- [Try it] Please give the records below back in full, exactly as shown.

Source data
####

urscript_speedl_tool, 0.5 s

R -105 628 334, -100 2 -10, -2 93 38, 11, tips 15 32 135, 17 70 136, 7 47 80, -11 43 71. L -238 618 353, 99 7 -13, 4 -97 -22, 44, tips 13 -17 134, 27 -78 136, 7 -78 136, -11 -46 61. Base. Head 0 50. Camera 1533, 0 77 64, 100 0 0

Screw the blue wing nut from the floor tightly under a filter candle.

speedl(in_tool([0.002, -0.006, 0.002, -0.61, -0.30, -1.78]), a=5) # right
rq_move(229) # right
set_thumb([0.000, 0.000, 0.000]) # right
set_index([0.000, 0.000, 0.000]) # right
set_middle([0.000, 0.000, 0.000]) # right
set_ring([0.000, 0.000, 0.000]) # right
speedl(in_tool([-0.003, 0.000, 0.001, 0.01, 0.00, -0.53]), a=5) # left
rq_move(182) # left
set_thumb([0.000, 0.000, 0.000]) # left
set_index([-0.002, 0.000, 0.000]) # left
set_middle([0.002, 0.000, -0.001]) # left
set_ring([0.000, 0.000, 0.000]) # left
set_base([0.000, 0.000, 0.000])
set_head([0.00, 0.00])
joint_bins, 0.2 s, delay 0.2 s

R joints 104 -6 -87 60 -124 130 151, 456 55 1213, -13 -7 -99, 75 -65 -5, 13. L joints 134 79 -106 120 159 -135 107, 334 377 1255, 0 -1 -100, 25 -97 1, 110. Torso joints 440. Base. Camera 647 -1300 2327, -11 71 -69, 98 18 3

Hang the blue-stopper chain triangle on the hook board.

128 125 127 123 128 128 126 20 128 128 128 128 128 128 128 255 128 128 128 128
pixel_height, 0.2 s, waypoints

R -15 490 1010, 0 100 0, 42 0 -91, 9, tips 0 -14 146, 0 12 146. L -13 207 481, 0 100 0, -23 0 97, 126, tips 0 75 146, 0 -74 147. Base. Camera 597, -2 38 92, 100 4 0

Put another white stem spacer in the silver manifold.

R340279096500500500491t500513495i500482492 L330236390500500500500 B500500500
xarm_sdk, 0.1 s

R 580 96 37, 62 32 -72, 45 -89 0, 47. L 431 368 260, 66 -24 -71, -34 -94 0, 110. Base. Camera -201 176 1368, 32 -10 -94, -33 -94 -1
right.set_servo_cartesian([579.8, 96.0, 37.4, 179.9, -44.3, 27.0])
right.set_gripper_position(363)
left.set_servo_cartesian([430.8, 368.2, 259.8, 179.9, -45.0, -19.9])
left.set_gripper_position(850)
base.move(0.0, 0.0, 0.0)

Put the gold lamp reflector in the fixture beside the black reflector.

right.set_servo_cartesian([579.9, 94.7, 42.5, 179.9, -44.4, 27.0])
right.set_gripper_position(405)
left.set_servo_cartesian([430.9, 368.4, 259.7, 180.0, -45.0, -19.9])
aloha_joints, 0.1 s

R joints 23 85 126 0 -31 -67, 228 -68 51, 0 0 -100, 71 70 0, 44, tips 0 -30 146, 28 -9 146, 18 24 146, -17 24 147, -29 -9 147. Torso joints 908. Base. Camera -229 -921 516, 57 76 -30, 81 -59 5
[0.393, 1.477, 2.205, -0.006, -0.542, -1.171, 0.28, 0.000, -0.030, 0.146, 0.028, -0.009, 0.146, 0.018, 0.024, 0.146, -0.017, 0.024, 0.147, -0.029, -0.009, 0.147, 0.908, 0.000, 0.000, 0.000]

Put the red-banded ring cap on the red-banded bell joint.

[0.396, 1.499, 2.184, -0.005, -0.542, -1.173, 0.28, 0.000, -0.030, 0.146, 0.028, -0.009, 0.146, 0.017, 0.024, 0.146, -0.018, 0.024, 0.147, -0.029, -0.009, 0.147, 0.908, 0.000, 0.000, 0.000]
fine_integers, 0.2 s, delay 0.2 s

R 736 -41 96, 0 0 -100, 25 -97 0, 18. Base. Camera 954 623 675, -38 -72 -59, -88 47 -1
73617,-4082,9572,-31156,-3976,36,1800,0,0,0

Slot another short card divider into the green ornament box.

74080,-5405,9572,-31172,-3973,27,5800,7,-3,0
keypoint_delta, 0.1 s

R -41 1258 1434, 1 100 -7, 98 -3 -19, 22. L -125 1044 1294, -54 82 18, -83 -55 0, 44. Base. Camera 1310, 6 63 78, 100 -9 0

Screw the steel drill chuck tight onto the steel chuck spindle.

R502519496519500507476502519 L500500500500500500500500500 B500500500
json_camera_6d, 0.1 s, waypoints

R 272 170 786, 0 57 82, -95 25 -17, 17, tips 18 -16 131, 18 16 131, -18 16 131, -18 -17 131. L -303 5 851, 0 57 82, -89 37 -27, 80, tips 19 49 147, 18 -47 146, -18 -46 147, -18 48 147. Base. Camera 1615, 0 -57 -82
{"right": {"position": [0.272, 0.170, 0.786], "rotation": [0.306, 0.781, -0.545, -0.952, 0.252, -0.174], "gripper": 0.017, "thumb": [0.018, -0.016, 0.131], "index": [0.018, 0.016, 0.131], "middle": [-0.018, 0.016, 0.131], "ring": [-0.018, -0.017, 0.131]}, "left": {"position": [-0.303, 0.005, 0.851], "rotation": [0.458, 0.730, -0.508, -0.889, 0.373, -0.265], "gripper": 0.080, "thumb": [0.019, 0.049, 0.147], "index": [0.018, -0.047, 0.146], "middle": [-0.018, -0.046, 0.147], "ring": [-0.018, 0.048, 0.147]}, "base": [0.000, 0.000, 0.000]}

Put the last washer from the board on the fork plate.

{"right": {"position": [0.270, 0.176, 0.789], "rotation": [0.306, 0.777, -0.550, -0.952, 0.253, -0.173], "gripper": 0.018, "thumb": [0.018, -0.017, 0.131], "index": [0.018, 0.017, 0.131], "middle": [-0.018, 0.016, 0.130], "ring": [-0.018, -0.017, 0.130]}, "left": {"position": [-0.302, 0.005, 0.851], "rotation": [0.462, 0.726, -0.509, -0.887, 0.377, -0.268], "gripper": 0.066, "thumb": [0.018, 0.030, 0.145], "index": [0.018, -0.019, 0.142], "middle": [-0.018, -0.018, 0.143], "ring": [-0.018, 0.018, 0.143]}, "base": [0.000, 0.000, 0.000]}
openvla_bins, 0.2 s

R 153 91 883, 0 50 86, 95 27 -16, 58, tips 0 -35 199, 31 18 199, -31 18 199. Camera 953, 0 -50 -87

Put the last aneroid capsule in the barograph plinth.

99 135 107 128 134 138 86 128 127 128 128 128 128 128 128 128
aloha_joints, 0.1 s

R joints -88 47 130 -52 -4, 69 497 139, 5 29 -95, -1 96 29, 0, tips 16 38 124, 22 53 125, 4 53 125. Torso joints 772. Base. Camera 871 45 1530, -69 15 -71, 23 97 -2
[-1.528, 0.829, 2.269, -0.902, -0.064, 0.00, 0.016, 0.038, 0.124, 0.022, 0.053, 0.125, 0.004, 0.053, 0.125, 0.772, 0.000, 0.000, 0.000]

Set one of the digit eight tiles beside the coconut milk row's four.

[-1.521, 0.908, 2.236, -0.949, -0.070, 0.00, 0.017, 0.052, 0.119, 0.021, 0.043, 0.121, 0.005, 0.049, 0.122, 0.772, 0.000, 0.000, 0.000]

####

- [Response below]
urscript_speedl_tool, 0.5 s

R -105 628 334, -100 2 -10, -2 93 38, 11, tips 15 32 135, 17 70 136, 7 47 80, -11 43 71. L -238 618 353, 99 7 -13, 4 -97 -22, 44, tips 13 -17 134, 27 -78 136, 7 -78 136, -11 -46 61. Base. Head 0 50. Camera 1533, 0 77 64, 100 0 0

Screw the blue wing nut from the floor tightly under a filter candle.

speedl(in_tool([0.002, -0.006, 0.002, -0.61, -0.30, -1.78]), a=5) # right
rq_move(229) # right
set_thumb([0.000, 0.000, 0.000]) # right
set_index([0.000, 0.000, 0.000]) # right
set_middle([0.000, 0.000, 0.000]) # right
set_ring([0.000, 0.000, 0.000]) # right
speedl(in_tool([-0.003, 0.000, 0.001, 0.01, 0.00, -0.53]), a=5) # left
rq_move(182) # left
set_thumb([0.000, 0.000, 0.000]) # left
set_index([-0.002, 0.000, 0.000]) # left
set_middle([0.002, 0.000, -0.001]) # left
set_ring([0.000, 0.000, 0.000]) # left
set_base([0.000, 0.000, 0.000])
set_head([0.00, 0.00])
joint_bins, 0.2 s, delay 0.2 s

R joints 104 -6 -87 60 -124 130 151, 456 55 1213, -13 -7 -99, 75 -65 -5, 13. L joints 134 79 -106 120 159 -135 107, 334 377 1255, 0 -1 -100, 25 -97 1, 110. Torso joints 440. Base. Camera 647 -1300 2327, -11 71 -69, 98 18 3

Hang the blue-stopper chain triangle on the hook board.

128 125 127 123 128 128 126 20 128 128 128 128 128 128 128 255 128 128 128 128
pixel_height, 0.2 s, waypoints

R -15 490 1010, 0 100 0, 42 0 -91, 9, tips 0 -14 146, 0 12 146. L -13 207 481, 0 100 0, -23 0 97, 126, tips 0 75 146, 0 -74 147. Base. Camera 597, -2 38 92, 100 4 0

Put another white stem spacer in the silver manifold.

R340279096500500500491t500513495i500482492 L330236390500500500500 B500500500
xarm_sdk, 0.1 s

R 580 96 37, 62 32 -72, 45 -89 0, 47. L 431 368 260, 66 -24 -71, -34 -94 0, 110. Base. Camera -201 176 1368, 32 -10 -94, -33 -94 -1
right.set_servo_cartesian([579.8, 96.0, 37.4, 179.9, -44.3, 27.0])
right.set_gripper_position(363)
left.set_servo_cartesian([430.8, 368.2, 259.8, 179.9, -45.0, -19.9])
left.set_gripper_position(850)
base.move(0.0, 0.0, 0.0)

Put the gold lamp reflector in the fixture beside the black reflector.

right.set_servo_cartesian([579.9, 94.7, 42.5, 179.9, -44.4, 27.0])
right.set_gripper_position(405)
left.set_servo_cartesian([430.9, 368.4, 259.7, 180.0, -45.0, -19.9])
aloha_joints, 0.1 s

R joints 23 85 126 0 -31 -67, 228 -68 51, 0 0 -100, 71 70 0, 44, tips 0 -30 146, 28 -9 146, 18 24 146, -17 24 147, -29 -9 147. Torso joints 908. Base. Camera -229 -921 516, 57 76 -30, 81 -59 5
[0.393, 1.477, 2.205, -0.006, -0.542, -1.171, 0.28, 0.000, -0.030, 0.146, 0.028, -0.009, 0.146, 0.018, 0.024, 0.146, -0.017, 0.024, 0.147, -0.029, -0.009, 0.147, 0.908, 0.000, 0.000, 0.000]

Put the red-banded ring cap on the red-banded bell joint.

[0.396, 1.499, 2.184, -0.005, -0.542, -1.173, 0.28, 0.000, -0.030, 0.146, 0.028, -0.009, 0.146, 0.017, 0.024, 0.146, -0.018, 0.024, 0.147, -0.029, -0.009, 0.147, 0.908, 0.000, 0.000, 0.000]
fine_integers, 0.2 s, delay 0.2 s

R 736 -41 96, 0 0 -100, 25 -97 0, 18. Base. Camera 954 623 675, -38 -72 -59, -88 47 -1
73617,-4082,9572,-31156,-3976,36,1800,0,0,0

Slot another short card divider into the green ornament box.

74080,-5405,9572,-31172,-3973,27,5800,7,-3,0
keypoint_delta, 0.1 s

R -41 1258 1434, 1 100 -7, 98 -3 -19, 22. L -125 1044 1294, -54 82 18, -83 -55 0, 44. Base. Camera 1310, 6 63 78, 100 -9 0

Screw the steel drill chuck tight onto the steel chuck spindle.

R502519496519500507476502519 L500500500500500500500500500 B500500500
json_camera_6d, 0.1 s, waypoints

R 272 170 786, 0 57 82, -95 25 -17, 17, tips 18 -16 131, 18 16 131, -18 16 131, -18 -17 131. L -303 5 851, 0 57 82, -89 37 -27, 80, tips 19 49 147, 18 -47 146, -18 -46 147, -18 48 147. Base. Camera 1615, 0 -57 -82
{"right": {"position": [0.272, 0.170, 0.786], "rotation": [0.306, 0.781, -0.545, -0.952, 0.252, -0.174], "gripper": 0.017, "thumb": [0.018, -0.016, 0.131], "index": [0.018, 0.016, 0.131], "middle": [-0.018, 0.016, 0.131], "ring": [-0.018, -0.017, 0.131]}, "left": {"position": [-0.303, 0.005, 0.851], "rotation": [0.458, 0.730, -0.508, -0.889, 0.373, -0.265], "gripper": 0.080, "thumb": [0.019, 0.049, 0.147], "index": [0.018, -0.047, 0.146], "middle": [-0.018, -0.046, 0.147], "ring": [-0.018, 0.048, 0.147]}, "base": [0.000, 0.000, 0.000]}

Put the last washer from the board on the fork plate.

{"right": {"position": [0.270, 0.176, 0.789], "rotation": [0.306, 0.777, -0.550, -0.952, 0.253, -0.173], "gripper": 0.018, "thumb": [0.018, -0.017, 0.131], "index": [0.018, 0.017, 0.131], "middle": [-0.018, 0.016, 0.130], "ring": [-0.018, -0.017, 0.130]}, "left": {"position": [-0.302, 0.005, 0.851], "rotation": [0.462, 0.726, -0.509, -0.887, 0.377, -0.268], "gripper": 0.066, "thumb": [0.018, 0.030, 0.145], "index": [0.018, -0.019, 0.142], "middle": [-0.018, -0.018, 0.143], "ring": [-0.018, 0.018, 0.143]}, "base": [0.000, 0.000, 0.000]}
openvla_bins, 0.2 s

R 153 91 883, 0 50 86, 95 27 -16, 58, tips 0 -35 199, 31 18 199, -31 18 199. Camera 953, 0 -50 -87

Put the last aneroid capsule in the barograph plinth.

99 135 107 128 134 138 86 128 127 128 128 128 128 128 128 128
aloha_joints, 0.1 s

R joints -88 47 130 -52 -4, 69 497 139, 5 29 -95, -1 96 29, 0, tips 16 38 124, 22 53 125, 4 53 125. Torso joints 772. Base. Camera 871 45 1530, -69 15 -71, 23 97 -2
[-1.528, 0.829, 2.269, -0.902, -0.064, 0.00, 0.016, 0.038, 0.124, 0.022, 0.053, 0.125, 0.004, 0.053, 0.125, 0.772, 0.000, 0.000, 0.000]

Set one of the digit eight tiles beside the coconut milk row's four.

[-1.521, 0.908, 2.236, -0.949, -0.070, 0.00, 0.017, 0.052, 0.119, 0.021, 0.043, 0.121, 0.005, 0.049, 0.122, 0.772, 0.000, 0.000, 0.000]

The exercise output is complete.